Nearly half of all prescription drugs alter G-protein coupled receptor (GPCR) signaling, including treatments for asthma, hypertension, neurodegenerative disorders and depression. β-arrestins are critical regulators of GPCRs: they act as trafficking adaptors to control GPCR endocytosis and impede G-protein signaling. β-arrestins are themselves therapeutic targets, highlighting the clinical importance of understanding arrestin function. However, β-arrestins are only a small branch of the larger arrestin family that includes the widely-conserved but functionally uncharacterized α-arrestins, the primary focus of our research. Our work has shown that α-arrestins, like β-arrestins, regulate GPCR signaling, but also operate in unexpected trafficking pathways, including endosomal recycling and clathrin-independent endocytosis. Using Saccharomyces cerevisiae as a model, our research has shown that α-arrestins interact with signaling regulators, including kinases and phosphatases, to selectively direct trafficking of specific transmembrane cargo proteins, presumably by promoting their ubiquitination and packaging into vesicles (Figure 1), and have begun to define the molecular mechanisms underlying α-arrestin-mediated trafficking. All of the α-arrestin-interacting partners identified in yeast are conserved. Our research will apply insights gained in yeast to initiate studies on the relatively unstudied mammalian α-arrestins.

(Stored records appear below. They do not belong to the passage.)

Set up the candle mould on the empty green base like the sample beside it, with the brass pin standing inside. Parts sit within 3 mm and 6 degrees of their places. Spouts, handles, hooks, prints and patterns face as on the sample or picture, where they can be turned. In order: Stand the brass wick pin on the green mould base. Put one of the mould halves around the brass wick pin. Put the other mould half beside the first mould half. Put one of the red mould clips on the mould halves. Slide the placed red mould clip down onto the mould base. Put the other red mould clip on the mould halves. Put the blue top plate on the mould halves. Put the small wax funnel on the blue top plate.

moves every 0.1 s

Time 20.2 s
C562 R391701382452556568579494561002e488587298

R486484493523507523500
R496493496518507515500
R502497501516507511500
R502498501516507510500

The study of α-arrestins is in its infancy. There are still many unanswered questions about arrestin biology: What are the initial signaling cues that regulate α-arrestin trafficking? How are specific cargo proteins recognized? How does the arrestin-cargo interaction direct a protein cargo to its final destination? Our research employs molecular, biochemical, genetic and advanced microscopy methods to address these fundamental questions about arrestin function in yeast to expand our understanding of GPCR signaling and protein trafficking.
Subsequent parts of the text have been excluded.